Every church is a sociological reality. As such it is subject to the laws which determine the life of social groups with all their ambiguities.Paul Tillich 
As far back as I can remember, I’ve had “sociological imagination.”
One of my earliest childhood memories is sitting in our backyard thinking about my cousins, who lived in a different part of California. It’s one of those warm, dry Southern California days, and I’m sitting in the shade, in my bare feet, as usual. I’m thinking how strange it must be to grow up without books in every room. Then I realize that my cousins probably think OUR life is the strange one, growing up without orchards and cane breaks to play in.
I was so astounded by my personal discovery of social conditioning that I remembered to tell my mom about it.
Later, I learned that Aristotle had already been there a couple of millennia before me.
Oh, well. It’s still totally fascinating. Society is everywhere, the basic infrastructure of human life.
So naturally, it’s in churches.
It’s carried, if “carried” is the right word, by all the assumptions we make about “how the world works.” Assumptions like what’s normal, what’s not quite right, and what’s downright messed up. Like what “the rules” are, especially the ones no one talks about but everyone “just knows.” Like what “must be” going through people’s minds, and what to expect from them, and how it makes sense to react when they surprise us, in good ways or bad.

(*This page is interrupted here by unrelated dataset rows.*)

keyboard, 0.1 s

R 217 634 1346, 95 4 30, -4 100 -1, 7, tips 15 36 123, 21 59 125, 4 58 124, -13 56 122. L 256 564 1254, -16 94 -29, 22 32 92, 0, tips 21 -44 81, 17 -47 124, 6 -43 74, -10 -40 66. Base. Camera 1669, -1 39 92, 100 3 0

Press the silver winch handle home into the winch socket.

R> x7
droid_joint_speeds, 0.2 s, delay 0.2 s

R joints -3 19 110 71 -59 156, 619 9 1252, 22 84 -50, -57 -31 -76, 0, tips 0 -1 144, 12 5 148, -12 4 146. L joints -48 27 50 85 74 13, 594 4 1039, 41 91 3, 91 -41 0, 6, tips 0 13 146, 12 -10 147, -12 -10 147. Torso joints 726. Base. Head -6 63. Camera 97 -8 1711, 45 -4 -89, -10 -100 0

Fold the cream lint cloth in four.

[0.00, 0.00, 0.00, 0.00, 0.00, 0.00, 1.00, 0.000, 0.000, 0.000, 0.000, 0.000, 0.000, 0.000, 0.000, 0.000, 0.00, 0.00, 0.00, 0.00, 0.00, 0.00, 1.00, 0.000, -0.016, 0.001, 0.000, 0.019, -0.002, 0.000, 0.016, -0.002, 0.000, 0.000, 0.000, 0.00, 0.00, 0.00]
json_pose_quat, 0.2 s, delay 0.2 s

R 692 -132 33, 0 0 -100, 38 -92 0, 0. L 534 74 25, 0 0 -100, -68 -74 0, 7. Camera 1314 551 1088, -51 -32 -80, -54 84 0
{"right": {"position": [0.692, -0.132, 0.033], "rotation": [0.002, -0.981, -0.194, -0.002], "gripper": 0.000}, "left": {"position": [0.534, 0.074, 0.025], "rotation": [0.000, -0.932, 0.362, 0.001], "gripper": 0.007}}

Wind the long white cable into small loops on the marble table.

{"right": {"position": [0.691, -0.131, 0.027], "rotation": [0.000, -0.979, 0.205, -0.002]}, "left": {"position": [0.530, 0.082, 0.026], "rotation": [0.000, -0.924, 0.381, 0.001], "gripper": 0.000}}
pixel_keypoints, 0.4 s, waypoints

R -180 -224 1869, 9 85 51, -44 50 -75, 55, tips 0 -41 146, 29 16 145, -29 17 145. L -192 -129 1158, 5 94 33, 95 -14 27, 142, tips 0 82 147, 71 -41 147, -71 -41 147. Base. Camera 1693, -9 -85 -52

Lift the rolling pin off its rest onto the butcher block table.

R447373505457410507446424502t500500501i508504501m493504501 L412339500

But, like all “causality,” social causes are invisible. The basic premise of sociology – that similar people do similar things in similar ways at similar times for similar reasons – is one of those things people like David Hume would say we believe without ever actually seeing.
Although, as with many invisible and powerful forces, not everyone does believe it.
Like a billiard ball, maybe, I’ve been spun off on this line of thought after reading what struck me as an interesting, and slightly funny, article by Kevin DeYoung about the churches and church people he knows. He has noticed that those people are having trouble agreeing about things like race and gender and politics these days. When they used to agree on everything, or so it seemed.
What struck me as most interesting is that the article is descriptive without being analytical or explanatory. It’s as if DeYoung has cataloged and categorized a bunch of raw data, the kind that could give rise to sociological reflection, if a person thought that way about things. And then has stopped short of actually thinking about it that way.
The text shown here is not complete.